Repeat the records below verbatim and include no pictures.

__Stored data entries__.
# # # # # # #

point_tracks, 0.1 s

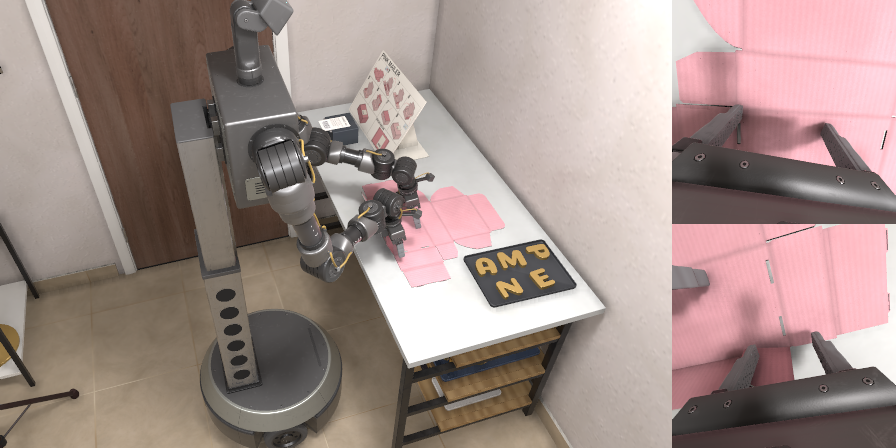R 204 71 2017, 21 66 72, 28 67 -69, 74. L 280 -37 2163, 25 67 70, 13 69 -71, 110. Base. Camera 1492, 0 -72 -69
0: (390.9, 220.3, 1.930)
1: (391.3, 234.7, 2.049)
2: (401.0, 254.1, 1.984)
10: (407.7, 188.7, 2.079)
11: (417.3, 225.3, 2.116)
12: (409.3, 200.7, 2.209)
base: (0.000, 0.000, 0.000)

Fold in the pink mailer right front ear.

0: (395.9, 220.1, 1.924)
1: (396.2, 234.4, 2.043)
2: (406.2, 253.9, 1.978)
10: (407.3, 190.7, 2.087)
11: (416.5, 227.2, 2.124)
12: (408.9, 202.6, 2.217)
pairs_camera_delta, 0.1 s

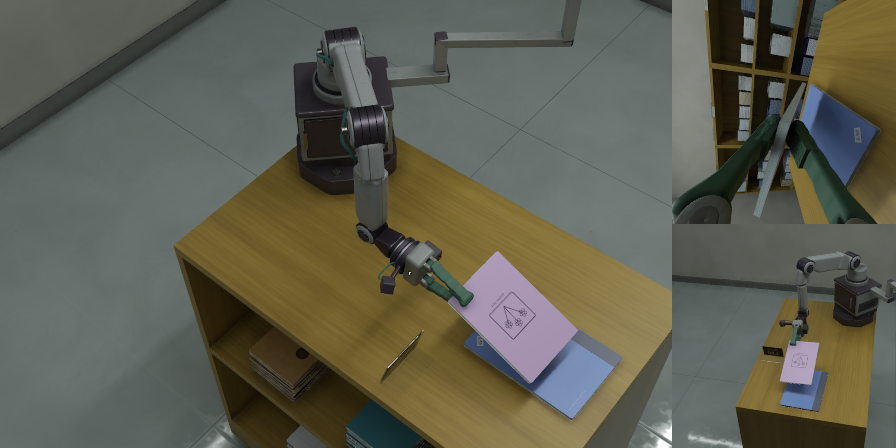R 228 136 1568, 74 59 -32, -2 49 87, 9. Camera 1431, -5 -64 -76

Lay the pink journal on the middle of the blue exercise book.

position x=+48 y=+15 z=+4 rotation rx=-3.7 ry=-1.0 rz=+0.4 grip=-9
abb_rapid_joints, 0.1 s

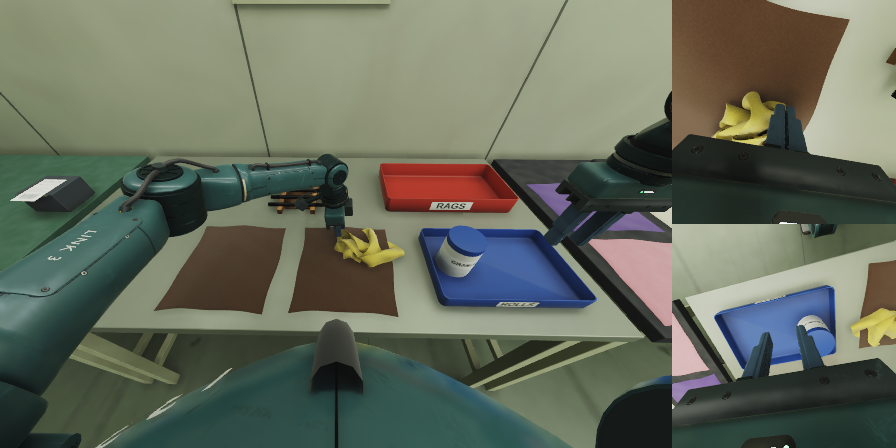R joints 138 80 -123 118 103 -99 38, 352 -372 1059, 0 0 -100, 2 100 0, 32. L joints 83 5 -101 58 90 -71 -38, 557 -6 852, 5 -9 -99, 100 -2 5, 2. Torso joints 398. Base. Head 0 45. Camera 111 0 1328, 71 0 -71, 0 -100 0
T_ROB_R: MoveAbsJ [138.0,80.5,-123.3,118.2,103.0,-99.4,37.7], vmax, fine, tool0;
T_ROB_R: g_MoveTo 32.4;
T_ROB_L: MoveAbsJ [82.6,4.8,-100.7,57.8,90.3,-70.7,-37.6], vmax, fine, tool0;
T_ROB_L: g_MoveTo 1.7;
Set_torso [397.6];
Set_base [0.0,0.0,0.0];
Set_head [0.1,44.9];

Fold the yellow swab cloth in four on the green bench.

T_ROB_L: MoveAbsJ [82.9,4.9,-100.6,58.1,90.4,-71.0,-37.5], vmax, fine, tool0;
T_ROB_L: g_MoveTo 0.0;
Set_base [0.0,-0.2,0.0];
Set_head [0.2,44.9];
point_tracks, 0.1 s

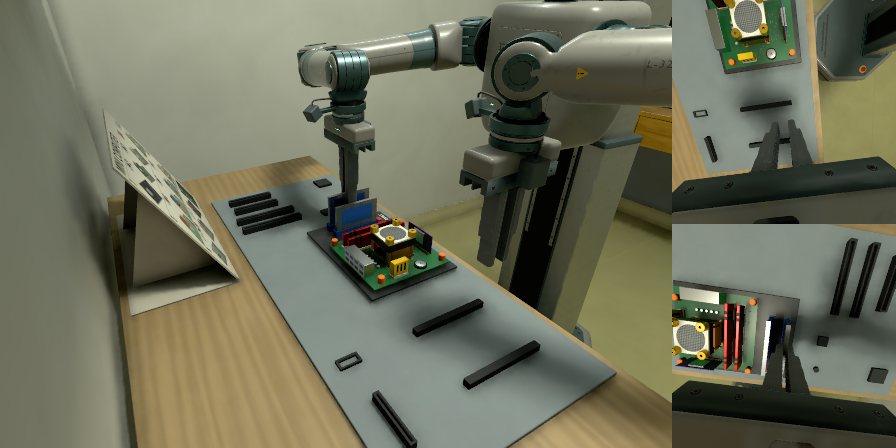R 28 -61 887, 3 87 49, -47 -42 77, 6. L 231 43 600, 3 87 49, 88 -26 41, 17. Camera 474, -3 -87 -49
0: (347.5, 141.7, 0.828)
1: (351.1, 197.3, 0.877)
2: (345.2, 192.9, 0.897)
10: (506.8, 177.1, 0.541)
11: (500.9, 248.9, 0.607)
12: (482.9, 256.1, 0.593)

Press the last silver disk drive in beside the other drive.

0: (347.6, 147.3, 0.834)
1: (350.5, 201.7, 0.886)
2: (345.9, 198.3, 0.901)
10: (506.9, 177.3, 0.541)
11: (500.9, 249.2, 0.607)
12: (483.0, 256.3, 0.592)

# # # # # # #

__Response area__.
point_tracks, 0.1 s

R 204 71 2017, 21 66 72, 28 67 -69, 74. L 280 -37 2163, 25 67 70, 13 69 -71, 110. Base. Camera 1492, 0 -72 -69
0: (390.9, 220.3, 1.930)
1: (391.3, 234.7, 2.049)
2: (401.0, 254.1, 1.984)
10: (407.7, 188.7, 2.079)
11: (417.3, 225.3, 2.116)
12: (409.3, 200.7, 2.209)
base: (0.000, 0.000, 0.000)

Fold in the pink mailer right front ear.

0: (395.9, 220.1, 1.924)
1: (396.2, 234.4, 2.043)
2: (406.2, 253.9, 1.978)
10: (407.3, 190.7, 2.087)
11: (416.5, 227.2, 2.124)
12: (408.9, 202.6, 2.217)
pairs_camera_delta, 0.1 s

R 228 136 1568, 74 59 -32, -2 49 87, 9. Camera 1431, -5 -64 -76

Lay the pink journal on the middle of the blue exercise book.

position x=+48 y=+15 z=+4 rotation rx=-3.7 ry=-1.0 rz=+0.4 grip=-9
abb_rapid_joints, 0.1 s

R joints 138 80 -123 118 103 -99 38, 352 -372 1059, 0 0 -100, 2 100 0, 32. L joints 83 5 -101 58 90 -71 -38, 557 -6 852, 5 -9 -99, 100 -2 5, 2. Torso joints 398. Base. Head 0 45. Camera 111 0 1328, 71 0 -71, 0 -100 0
T_ROB_R: MoveAbsJ [138.0,80.5,-123.3,118.2,103.0,-99.4,37.7], vmax, fine, tool0;
T_ROB_R: g_MoveTo 32.4;
T_ROB_L: MoveAbsJ [82.6,4.8,-100.7,57.8,90.3,-70.7,-37.6], vmax, fine, tool0;
T_ROB_L: g_MoveTo 1.7;
Set_torso [397.6];
Set_base [0.0,0.0,0.0];
Set_head [0.1,44.9];

Fold the yellow swab cloth in four on the green bench.

T_ROB_L: MoveAbsJ [82.9,4.9,-100.6,58.1,90.4,-71.0,-37.5], vmax, fine, tool0;
T_ROB_L: g_MoveTo 0.0;
Set_base [0.0,-0.2,0.0];
Set_head [0.2,44.9];
point_tracks, 0.1 s

R 28 -61 887, 3 87 49, -47 -42 77, 6. L 231 43 600, 3 87 49, 88 -26 41, 17. Camera 474, -3 -87 -49
0: (347.5, 141.7, 0.828)
1: (351.1, 197.3, 0.877)
2: (345.2, 192.9, 0.897)
10: (506.8, 177.1, 0.541)
11: (500.9, 248.9, 0.607)
12: (482.9, 256.1, 0.593)

Press the last silver disk drive in beside the other drive.

0: (347.6, 147.3, 0.834)
1: (350.5, 201.7, 0.886)
2: (345.9, 198.3, 0.901)
10: (506.9, 177.3, 0.541)
11: (500.9, 249.2, 0.607)
12: (483.0, 256.3, 0.592)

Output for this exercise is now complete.